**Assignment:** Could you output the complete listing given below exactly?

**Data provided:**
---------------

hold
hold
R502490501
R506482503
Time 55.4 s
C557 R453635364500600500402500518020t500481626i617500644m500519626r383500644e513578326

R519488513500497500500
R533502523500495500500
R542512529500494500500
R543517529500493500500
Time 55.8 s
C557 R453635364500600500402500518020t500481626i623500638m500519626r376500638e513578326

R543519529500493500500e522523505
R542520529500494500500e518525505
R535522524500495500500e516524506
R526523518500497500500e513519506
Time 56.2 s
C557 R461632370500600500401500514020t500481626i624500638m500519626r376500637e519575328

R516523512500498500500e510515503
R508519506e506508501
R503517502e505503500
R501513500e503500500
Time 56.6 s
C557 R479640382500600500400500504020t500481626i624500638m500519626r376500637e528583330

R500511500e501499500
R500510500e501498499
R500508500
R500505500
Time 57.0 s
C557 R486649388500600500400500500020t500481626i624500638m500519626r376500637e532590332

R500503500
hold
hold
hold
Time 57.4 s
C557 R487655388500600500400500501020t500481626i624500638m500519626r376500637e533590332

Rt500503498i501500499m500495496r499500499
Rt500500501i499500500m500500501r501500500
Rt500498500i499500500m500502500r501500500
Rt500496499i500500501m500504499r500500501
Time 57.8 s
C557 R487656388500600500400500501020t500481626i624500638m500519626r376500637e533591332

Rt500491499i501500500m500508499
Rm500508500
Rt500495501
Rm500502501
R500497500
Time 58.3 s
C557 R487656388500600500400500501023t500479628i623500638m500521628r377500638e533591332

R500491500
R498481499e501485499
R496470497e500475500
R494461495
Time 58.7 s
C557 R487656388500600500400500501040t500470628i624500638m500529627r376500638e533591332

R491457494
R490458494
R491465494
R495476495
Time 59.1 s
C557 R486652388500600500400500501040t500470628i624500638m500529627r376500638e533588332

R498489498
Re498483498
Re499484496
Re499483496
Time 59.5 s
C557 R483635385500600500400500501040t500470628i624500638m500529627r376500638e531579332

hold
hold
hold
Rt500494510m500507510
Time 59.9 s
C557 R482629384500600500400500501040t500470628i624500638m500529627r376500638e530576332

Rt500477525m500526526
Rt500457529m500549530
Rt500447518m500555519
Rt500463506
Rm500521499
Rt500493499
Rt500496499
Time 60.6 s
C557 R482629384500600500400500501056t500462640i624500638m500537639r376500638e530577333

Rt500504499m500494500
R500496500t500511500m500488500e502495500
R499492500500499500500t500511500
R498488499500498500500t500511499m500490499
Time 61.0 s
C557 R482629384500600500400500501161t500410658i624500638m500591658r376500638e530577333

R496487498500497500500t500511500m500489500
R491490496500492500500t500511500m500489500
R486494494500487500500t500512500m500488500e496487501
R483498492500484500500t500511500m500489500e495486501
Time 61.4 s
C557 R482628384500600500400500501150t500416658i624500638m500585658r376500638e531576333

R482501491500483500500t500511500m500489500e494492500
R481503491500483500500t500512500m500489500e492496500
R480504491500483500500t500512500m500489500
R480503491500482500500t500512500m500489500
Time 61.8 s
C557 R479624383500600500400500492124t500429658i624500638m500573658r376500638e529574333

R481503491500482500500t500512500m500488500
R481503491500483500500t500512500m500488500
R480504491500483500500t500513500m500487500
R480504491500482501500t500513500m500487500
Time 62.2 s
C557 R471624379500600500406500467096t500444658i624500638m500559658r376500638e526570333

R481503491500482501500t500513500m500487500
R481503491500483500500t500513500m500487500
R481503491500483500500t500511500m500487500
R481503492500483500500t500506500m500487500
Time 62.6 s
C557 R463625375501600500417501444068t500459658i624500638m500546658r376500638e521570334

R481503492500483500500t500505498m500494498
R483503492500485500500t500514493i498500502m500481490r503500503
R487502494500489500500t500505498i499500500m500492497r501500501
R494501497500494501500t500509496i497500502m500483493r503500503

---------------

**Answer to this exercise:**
hold
hold
R502490501
R506482503
Time 55.4 s
C557 R453635364500600500402500518020t500481626i617500644m500519626r383500644e513578326

R519488513500497500500
R533502523500495500500
R542512529500494500500
R543517529500493500500
Time 55.8 s
C557 R453635364500600500402500518020t500481626i623500638m500519626r376500638e513578326

R543519529500493500500e522523505
R542520529500494500500e518525505
R535522524500495500500e516524506
R526523518500497500500e513519506
Time 56.2 s
C557 R461632370500600500401500514020t500481626i624500638m500519626r376500637e519575328

R516523512500498500500e510515503
R508519506e506508501
R503517502e505503500
R501513500e503500500
Time 56.6 s
C557 R479640382500600500400500504020t500481626i624500638m500519626r376500637e528583330

R500511500e501499500
R500510500e501498499
R500508500
R500505500
Time 57.0 s
C557 R486649388500600500400500500020t500481626i624500638m500519626r376500637e532590332

R500503500
hold
hold
hold
Time 57.4 s
C557 R487655388500600500400500501020t500481626i624500638m500519626r376500637e533590332

Rt500503498i501500499m500495496r499500499
Rt500500501i499500500m500500501r501500500
Rt500498500i499500500m500502500r501500500
Rt500496499i500500501m500504499r500500501
Time 57.8 s
C557 R487656388500600500400500501020t500481626i624500638m500519626r376500637e533591332

Rt500491499i501500500m500508499
Rm500508500
Rt500495501
Rm500502501
R500497500
Time 58.3 s
C557 R487656388500600500400500501023t500479628i623500638m500521628r377500638e533591332

R500491500
R498481499e501485499
R496470497e500475500
R494461495
Time 58.7 s
C557 R487656388500600500400500501040t500470628i624500638m500529627r376500638e533591332

R491457494
R490458494
R491465494
R495476495
Time 59.1 s
C557 R486652388500600500400500501040t500470628i624500638m500529627r376500638e533588332

R498489498
Re498483498
Re499484496
Re499483496
Time 59.5 s
C557 R483635385500600500400500501040t500470628i624500638m500529627r376500638e531579332

hold
hold
hold
Rt500494510m500507510
Time 59.9 s
C557 R482629384500600500400500501040t500470628i624500638m500529627r376500638e530576332

Rt500477525m500526526
Rt500457529m500549530
Rt500447518m500555519
Rt500463506
Rm500521499
Rt500493499
Rt500496499
Time 60.6 s
C557 R482629384500600500400500501056t500462640i624500638m500537639r376500638e530577333

Rt500504499m500494500
R500496500t500511500m500488500e502495500
R499492500500499500500t500511500
R498488499500498500500t500511499m500490499
Time 61.0 s
C557 R482629384500600500400500501161t500410658i624500638m500591658r376500638e530577333

R496487498500497500500t500511500m500489500
R491490496500492500500t500511500m500489500
R486494494500487500500t500512500m500488500e496487501
R483498492500484500500t500511500m500489500e495486501
Time 61.4 s
C557 R482628384500600500400500501150t500416658i624500638m500585658r376500638e531576333

R482501491500483500500t500511500m500489500e494492500
R481503491500483500500t500512500m500489500e492496500
R480504491500483500500t500512500m500489500
R480503491500482500500t500512500m500489500
Time 61.8 s
C557 R479624383500600500400500492124t500429658i624500638m500573658r376500638e529574333

R481503491500482500500t500512500m500488500
R481503491500483500500t500512500m500488500
R480504491500483500500t500513500m500487500
R480504491500482501500t500513500m500487500
Time 62.2 s
C557 R471624379500600500406500467096t500444658i624500638m500559658r376500638e526570333

R481503491500482501500t500513500m500487500
R481503491500483500500t500513500m500487500
R481503491500483500500t500511500m500487500
R481503492500483500500t500506500m500487500
Time 62.6 s
C557 R463625375501600500417501444068t500459658i624500638m500546658r376500638e521570334

R481503492500483500500t500505498m500494498
R483503492500485500500t500514493i498500502m500481490r503500503
R487502494500489500500t500505498i499500500m500492497r501500501
R494501497500494501500t500509496i497500502m500483493r503500503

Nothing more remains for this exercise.